Conclusion of Luther Congress
Luther Congress delegates listen to plans about the celebration of the 500th anniversary of the Reformation in Wittenberg, Germany, in 2017. The Lutheran World Federation (LWF), which the LCMS is not a member, has been making plans for the 2017 celebration, as have the German Protestant Churches. The 13th International Congress for Luther Studies will be held in Wittenberg, Germany, in 2017.
On of the emphases of the Luther 2017 celebration is that Luther and his message is for the entire world, not just one confession (i.e. Lutherans) or one people (Germans). In a broad sense this is true. The message of the Gospel that Luther proclaimed is for all people and is not limited to a nation or cultural group. The broad promotion of Luther tends toward minimizing confessional differences and glosses over the particular Lutheran Confession of Faith found in the Book of Concord.
One of the ways, the Lutheran World Federation (LWF) and the churches in Germany decided to commemorate the 500th anniversary of the Reformation was to plant a Luthergarten in the shape of a Luther Rose.

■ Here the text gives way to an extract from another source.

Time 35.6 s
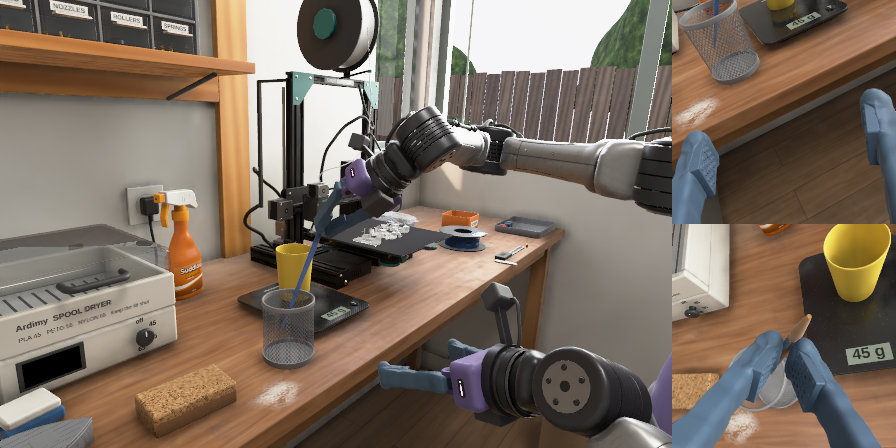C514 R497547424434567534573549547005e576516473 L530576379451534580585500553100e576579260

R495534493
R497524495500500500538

Each church body that participated, planted a tree in the name of the church with a Bible passage. The Lutheran Church – Missouri Synod did participate in the Luthergarten. You can see the LCMS’ contribution here.

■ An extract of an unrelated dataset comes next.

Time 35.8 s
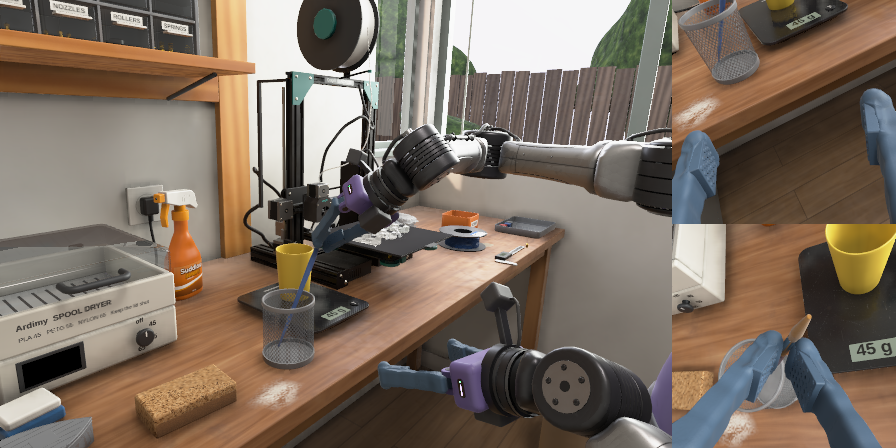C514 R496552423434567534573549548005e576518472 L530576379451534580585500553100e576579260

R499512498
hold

Species: Sorbus aria ‘Magnifica’ – ‘Mehlbeere’
Godfather: Lutheran Church Missouri Synod, United States of America
Planted by Reverend Samuel Nafzger
Bishop: Präsident Rev. Matthew Harrison
biblical vote: John 15, 5: “I am the vine; you are the branches. Whoever abides in me and I in him, he it is that bears much fruit, for apart from me you can do nothing.”
The LCMS through the International Luther Society of Wittenberg (ILSW) is planning a Luther study center and guest / welcome center in Wittenberg at the Old Latin School across from the City Church, where Luther preached (pictured above). It is hoped the center will be completed in time for the 2017 celebration. The Lutheran World Federation (LWF) also has established a center in Wittenberg, called LWB-Zentrums.
Marta Lane and Rev. Jason Lane are with Dr. Prof. Oswald Bayer, one of the foremost Luther scholars alive today. The International Congress for Luther Studies provides the opportunity to visit and discuss Luther scholarship. Both Rev. Dr. Roland Zeigler of Concordia Theological Seminary in Fort Wayne and Rev. Jonathan Mumme of Westfield House in Cambridge, England, studied under Dr. Bayer.
Dr. Gerhard Bode from Concordia Seminary St Louis, Dr. Christopher Brown, Associate Professor of History at Boston University, LCMS church member and general editor to CPH’s Luther’s Works, and Dr. Albert Collver discuss Martin Luther’s doctrine of creation and his “heroic prayer” for Melanchthon.
Delegates listening to one of the final lectures at the 12th International Congress for Luther Studies.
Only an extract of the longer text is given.